本作も自身の勢力を拡大するまでは同じだが、目的は着実にカードを実行すること。
ただ面白いことに本作のワーカには個別のステータスが割り振られていて、各々に個性がある。つまりワーカーに向き不向きがあるのだ。上手に人員を配置しなければ良い結果が得られないばかりか、ワーカーが命を落としてしまうこともある。
プレイヤーはリソース管理だけではなく、歴史シミュレーション顔負けの適材適所も考慮しなくてはならない。まさに「あちらを立てれば、こちらが立たず」の中間管理職的なジレンマが悩ましくも楽しい。

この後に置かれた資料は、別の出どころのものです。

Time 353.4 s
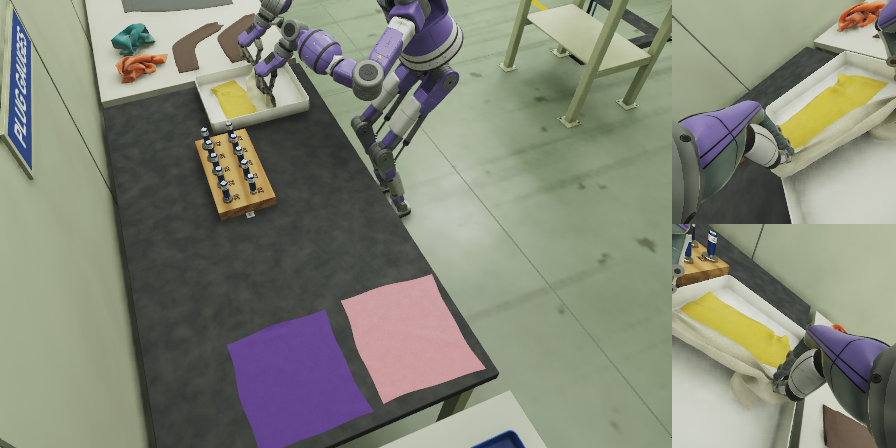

▲ゲームに失敗しても無駄にはならない。ポイントを使ってバフ効果をアンロックすれば、次回は有利に進められる。
そもそもワーカープレイスメントは、ジレンマを利用してゲームを巧みにドライブさせる代表的なジャンルの1つ。1度には選べない大量の選択肢をちりばめて、プレイヤーを永続的に満足させないのがキモだ。
たとえ失敗に終わっても「次こそは」という渇望がプレイヤーを強烈に支配する。メカニクスなんて関係ない。感情が車輪のように回り始めると、人は容易にその輪廻からは抜け出せないのだ。

スルタンのゲーム
■ファンタジーと現実が混在するアラビアンナイト

▲リッチなテキストがプレイヤーの好奇心を掻き立てる。
筆者はビデオゲームだけでなく、テーブルゲームも大好物なので、本作のアナログっぽい手触りが純粋に嬉しい。プレイフィールはまさにボードゲーム。これに加えてもうひとつ驚いたことがある。
それは読み物としても一級品だということ。プレイヤーの選択で流動的にストーリー構成が変化するあたり、往年のゲームブックにも似た印象を持った。開発者によるとテキスト量は200万字にもなるそう。ざっくりだが、300ページの文庫本で30万字程度だから、かなりのボリュームだ。日本語訳も丁寧で抜かりがない。

▲きらびやかな演出でゲームプレイを盛り上げる。
『千夜一夜物語』をテーマにしたアートワークやフォントは豪華絢爛。アラビアンな雰囲気の音楽も、きらびやかで出色の出来。ゲームを取り巻くすべてのデザインが、一分の隙もなくちりばめられた、きら星のごとく残酷で血塗られた、それでいて美しい世界を醸し出している。
その上で膨大な数のマルチエンディングを収録しているという。正直、開発元が本作に掛ける本気度が一番ヤバい気がする充実っぷりだ。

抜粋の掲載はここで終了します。